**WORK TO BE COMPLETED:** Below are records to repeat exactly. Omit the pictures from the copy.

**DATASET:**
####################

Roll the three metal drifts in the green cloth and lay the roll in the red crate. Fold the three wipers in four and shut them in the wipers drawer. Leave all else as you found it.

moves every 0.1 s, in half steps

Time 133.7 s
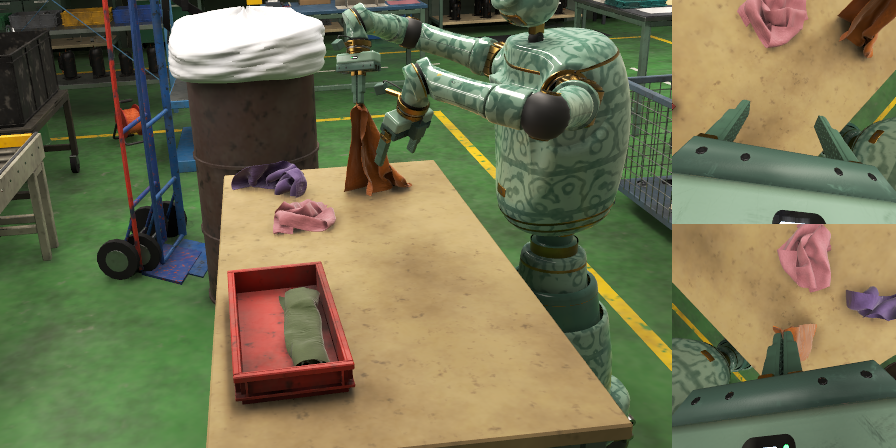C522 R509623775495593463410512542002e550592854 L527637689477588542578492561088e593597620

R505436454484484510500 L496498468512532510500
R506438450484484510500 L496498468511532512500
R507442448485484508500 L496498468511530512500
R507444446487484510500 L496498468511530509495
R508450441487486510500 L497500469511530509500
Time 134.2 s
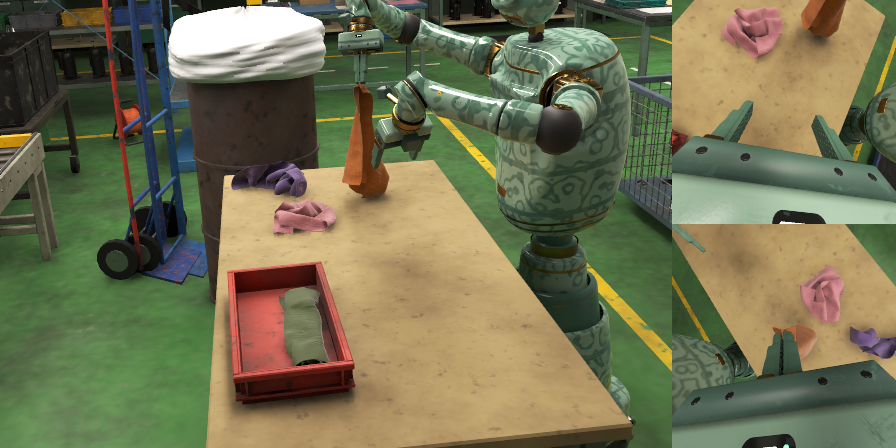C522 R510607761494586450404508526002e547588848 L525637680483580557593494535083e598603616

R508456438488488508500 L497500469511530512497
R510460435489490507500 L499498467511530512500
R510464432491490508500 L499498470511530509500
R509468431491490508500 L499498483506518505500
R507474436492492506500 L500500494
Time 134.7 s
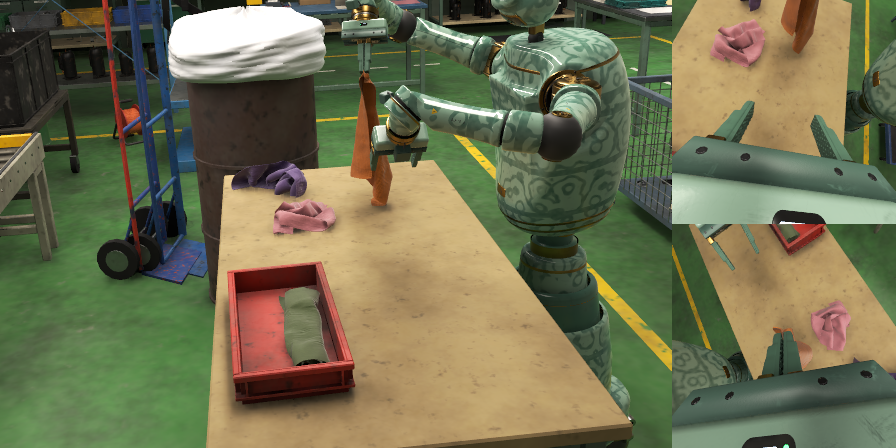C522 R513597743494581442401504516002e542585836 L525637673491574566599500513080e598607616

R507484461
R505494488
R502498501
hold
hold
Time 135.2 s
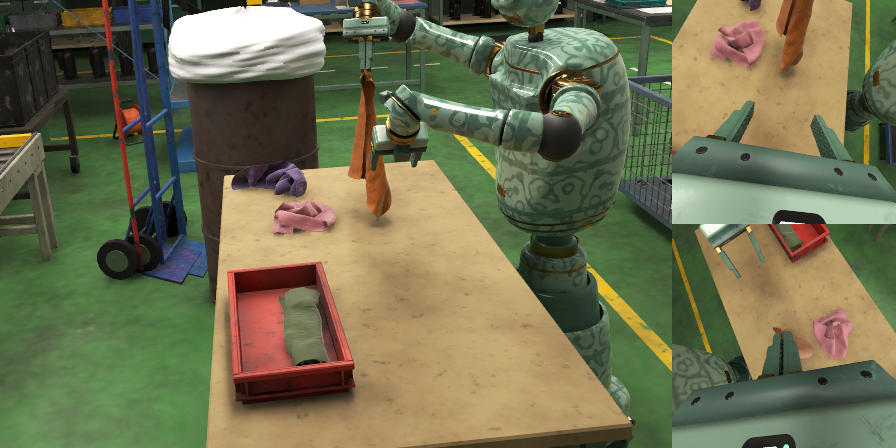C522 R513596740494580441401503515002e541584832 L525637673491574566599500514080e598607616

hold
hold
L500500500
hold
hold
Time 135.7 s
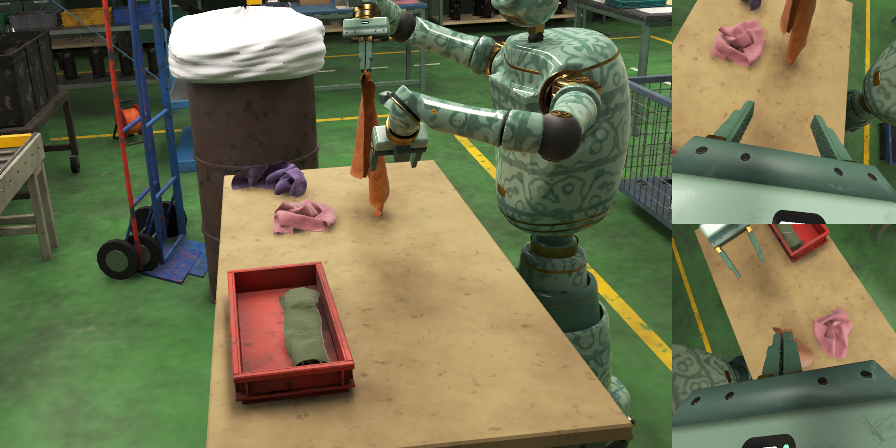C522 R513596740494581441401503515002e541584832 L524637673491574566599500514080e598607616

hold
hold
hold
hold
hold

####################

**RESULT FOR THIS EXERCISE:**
Roll the three metal drifts in the green cloth and lay the roll in the red crate. Fold the three wipers in four and shut them in the wipers drawer. Leave all else as you found it.

moves every 0.1 s, in half steps

Time 133.7 s
C522 R509623775495593463410512542002e550592854 L527637689477588542578492561088e593597620

R505436454484484510500 L496498468512532510500
R506438450484484510500 L496498468511532512500
R507442448485484508500 L496498468511530512500
R507444446487484510500 L496498468511530509495
R508450441487486510500 L497500469511530509500
Time 134.2 s
C522 R510607761494586450404508526002e547588848 L525637680483580557593494535083e598603616

R508456438488488508500 L497500469511530512497
R510460435489490507500 L499498467511530512500
R510464432491490508500 L499498470511530509500
R509468431491490508500 L499498483506518505500
R507474436492492506500 L500500494
Time 134.7 s
C522 R513597743494581442401504516002e542585836 L525637673491574566599500513080e598607616

R507484461
R505494488
R502498501
hold
hold
Time 135.2 s
C522 R513596740494580441401503515002e541584832 L525637673491574566599500514080e598607616

hold
hold
L500500500
hold
hold
Time 135.7 s
C522 R513596740494581441401503515002e541584832 L524637673491574566599500514080e598607616

hold
hold
hold
hold
hold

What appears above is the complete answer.